What if, instead of an uprising, technology failed them??? HMM???
The Big Finish: WALL·E!
And that, dear reader, is where my mind went when I first heard the news about the Titanic tourist submarine. Despite the money and access, these five people are helpless. Two examples of technology betraying its wealthy overlords come to mind, the animated Netflix anthology Love, Death + Robots and Disney Pixar’s Wall-E.
Yes, Wall-E.
In season three, episode one of LDR, Three Robots: Exit Strategies, we learn of the socioeconomic stratification that took place during the apocalypse. On one end of the spectrum, anarchist so-called survivalist camps stockpiled weapons and ammunition but eventually hunted their prey to extinction. On the other hand, the wealthy took to the sea (eery parallel, right?), re-purposing oil rigs into sovereign nations where they would live in luxury, relying on technology for their needs rather than allow non-rich people to join them, even in the role of servitude.

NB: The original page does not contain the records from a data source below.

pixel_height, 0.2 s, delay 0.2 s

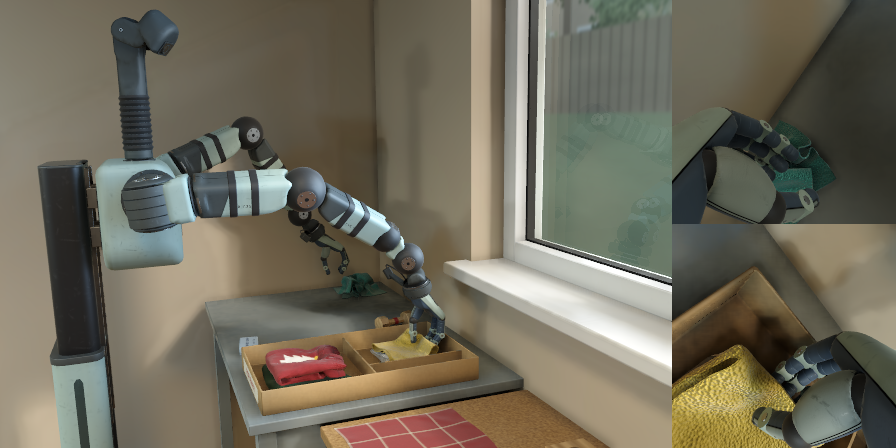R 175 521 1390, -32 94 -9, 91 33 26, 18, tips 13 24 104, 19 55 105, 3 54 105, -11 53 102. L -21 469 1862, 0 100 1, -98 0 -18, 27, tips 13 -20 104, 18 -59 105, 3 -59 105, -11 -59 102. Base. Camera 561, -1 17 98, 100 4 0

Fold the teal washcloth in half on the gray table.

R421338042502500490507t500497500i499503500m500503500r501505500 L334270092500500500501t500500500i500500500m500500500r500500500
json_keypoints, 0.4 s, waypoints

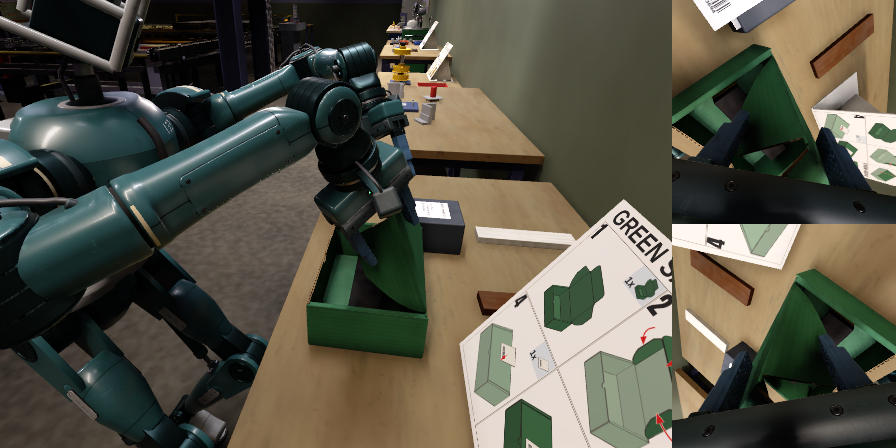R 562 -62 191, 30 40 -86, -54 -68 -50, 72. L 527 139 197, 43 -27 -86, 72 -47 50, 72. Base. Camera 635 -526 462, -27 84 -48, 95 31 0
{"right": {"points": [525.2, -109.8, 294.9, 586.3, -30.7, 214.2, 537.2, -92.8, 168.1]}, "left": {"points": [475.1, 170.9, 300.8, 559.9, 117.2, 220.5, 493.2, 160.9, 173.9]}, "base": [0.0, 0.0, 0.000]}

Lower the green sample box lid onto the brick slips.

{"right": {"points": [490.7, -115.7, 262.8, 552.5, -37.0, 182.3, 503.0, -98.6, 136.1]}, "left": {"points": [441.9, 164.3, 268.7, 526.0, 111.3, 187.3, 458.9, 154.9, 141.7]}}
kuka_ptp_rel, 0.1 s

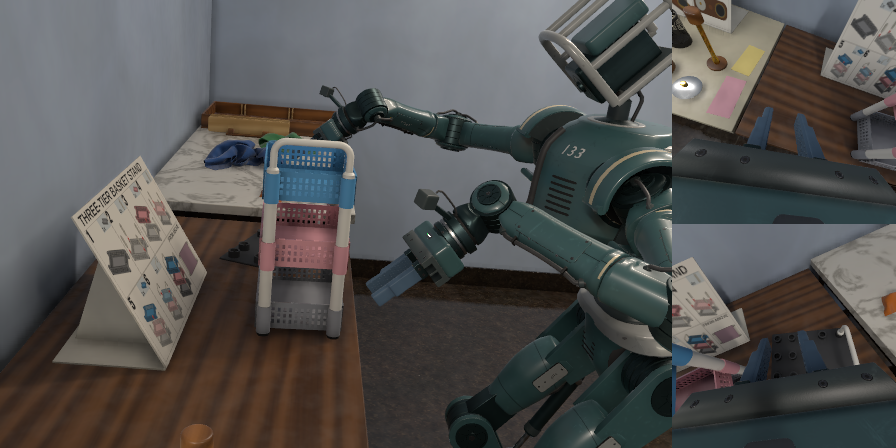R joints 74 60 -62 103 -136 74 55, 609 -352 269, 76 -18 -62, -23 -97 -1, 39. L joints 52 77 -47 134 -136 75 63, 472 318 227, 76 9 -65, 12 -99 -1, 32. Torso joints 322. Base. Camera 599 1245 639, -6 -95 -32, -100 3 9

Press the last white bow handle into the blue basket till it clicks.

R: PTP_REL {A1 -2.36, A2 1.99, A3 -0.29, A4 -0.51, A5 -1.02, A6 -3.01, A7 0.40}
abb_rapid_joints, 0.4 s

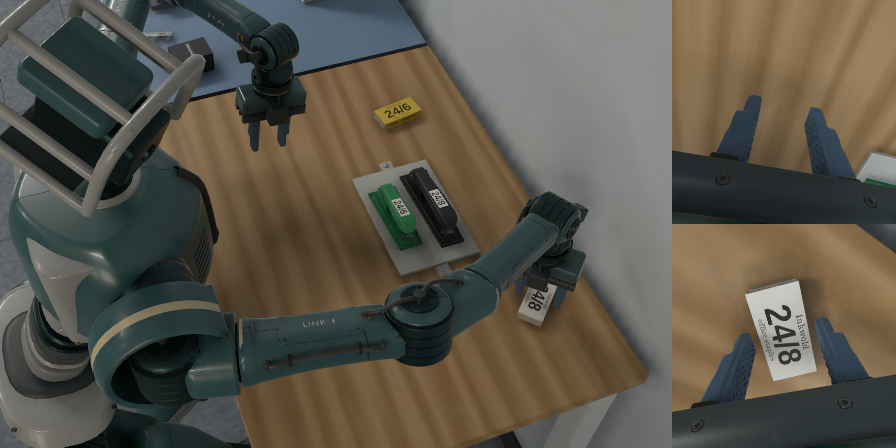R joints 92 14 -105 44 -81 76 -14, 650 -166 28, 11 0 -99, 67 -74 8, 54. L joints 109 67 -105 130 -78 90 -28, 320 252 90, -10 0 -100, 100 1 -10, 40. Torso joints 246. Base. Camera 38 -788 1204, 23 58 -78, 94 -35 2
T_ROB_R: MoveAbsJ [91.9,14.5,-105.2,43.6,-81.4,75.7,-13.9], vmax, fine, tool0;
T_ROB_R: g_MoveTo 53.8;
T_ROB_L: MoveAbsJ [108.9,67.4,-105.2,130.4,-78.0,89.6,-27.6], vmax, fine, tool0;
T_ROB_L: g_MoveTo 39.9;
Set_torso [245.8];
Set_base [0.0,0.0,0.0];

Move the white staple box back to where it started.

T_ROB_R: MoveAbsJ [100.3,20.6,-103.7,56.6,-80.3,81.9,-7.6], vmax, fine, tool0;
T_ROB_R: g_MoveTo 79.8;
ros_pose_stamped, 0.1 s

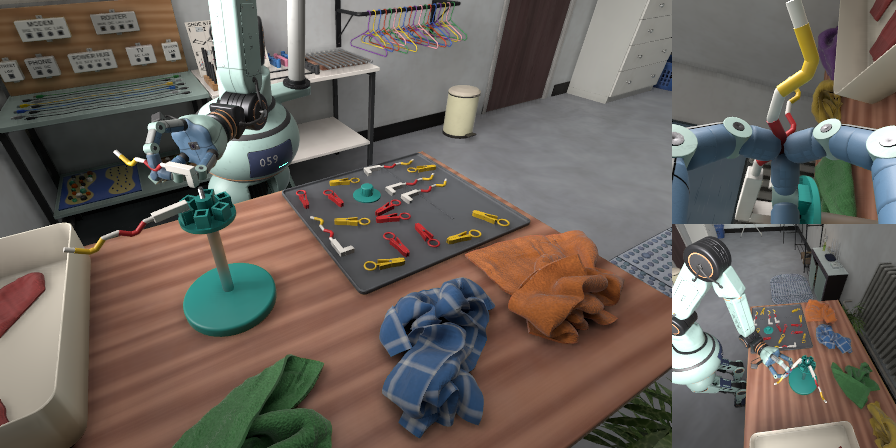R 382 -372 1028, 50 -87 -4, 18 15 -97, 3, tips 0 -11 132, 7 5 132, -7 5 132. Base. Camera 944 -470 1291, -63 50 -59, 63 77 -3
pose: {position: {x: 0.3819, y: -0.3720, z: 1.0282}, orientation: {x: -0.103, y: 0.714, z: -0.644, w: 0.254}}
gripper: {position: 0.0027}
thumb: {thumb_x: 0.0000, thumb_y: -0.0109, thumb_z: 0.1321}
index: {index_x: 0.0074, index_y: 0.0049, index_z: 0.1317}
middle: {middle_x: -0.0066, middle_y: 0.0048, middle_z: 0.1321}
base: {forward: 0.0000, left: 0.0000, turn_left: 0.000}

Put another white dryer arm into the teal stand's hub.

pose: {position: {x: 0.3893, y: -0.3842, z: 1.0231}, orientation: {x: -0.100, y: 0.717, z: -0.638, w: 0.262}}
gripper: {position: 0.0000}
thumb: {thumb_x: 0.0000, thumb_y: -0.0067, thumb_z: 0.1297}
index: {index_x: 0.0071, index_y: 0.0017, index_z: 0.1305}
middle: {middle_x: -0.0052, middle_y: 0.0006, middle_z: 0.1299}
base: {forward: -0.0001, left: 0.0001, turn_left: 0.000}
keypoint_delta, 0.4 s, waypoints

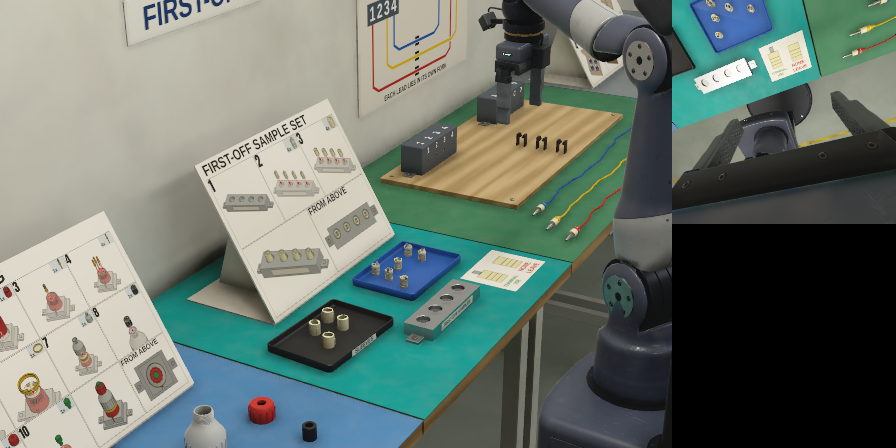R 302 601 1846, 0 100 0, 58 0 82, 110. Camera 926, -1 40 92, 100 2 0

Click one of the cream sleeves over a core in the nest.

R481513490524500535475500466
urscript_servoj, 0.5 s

The three robot characters learn that BOTH camps (and a third camp made of political figures hiding in a bunker) all met the same fate: they didn’t make it. The survivalist died out when their food supply went extinct, and the wealthy? They mistreated their robot and AI servant so poorly that the technology turned on them. This, ironically, leads to the robot uprising that wipes out all of humanity. The episode somewhat reminds me of the recent news of an AI chatbot deployed by the National Eating Disorder Association. It was shut down just a few months after replacing employees because it gave poor advice. The common thread here (which I hope you’ve gleaned thus far) is that technology, for all of its amazing promises and fixes and advancements, can only do so much, and there is no guarantee that it will always work…or won’t just turn on us.

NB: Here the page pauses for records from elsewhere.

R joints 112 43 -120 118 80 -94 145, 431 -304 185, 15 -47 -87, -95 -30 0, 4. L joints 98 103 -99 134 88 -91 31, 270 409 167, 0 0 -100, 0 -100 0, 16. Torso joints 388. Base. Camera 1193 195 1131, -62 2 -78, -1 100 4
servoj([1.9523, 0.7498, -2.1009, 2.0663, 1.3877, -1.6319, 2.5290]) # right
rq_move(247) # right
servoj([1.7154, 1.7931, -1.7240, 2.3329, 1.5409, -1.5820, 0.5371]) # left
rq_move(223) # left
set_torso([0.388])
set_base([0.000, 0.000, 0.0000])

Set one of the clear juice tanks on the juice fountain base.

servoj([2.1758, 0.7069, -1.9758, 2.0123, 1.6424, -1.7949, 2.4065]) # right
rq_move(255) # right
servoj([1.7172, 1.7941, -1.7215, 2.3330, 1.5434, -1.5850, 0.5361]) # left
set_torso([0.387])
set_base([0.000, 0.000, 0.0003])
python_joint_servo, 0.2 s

Because if WALL·E, yes that WALL·E, taught me anything, it’s that a semi-autonomous, space-faring vessel nicknamed AUTO maybe shouldn't be given the sole responsibility of maintaining humankind. And if #Oceangate has taught me anything, it’s that all of the money and technology in the world will NOT save us. And if I want to experience the Titanic, I’ll just watch one of the many movies and documentaries, like a normal person.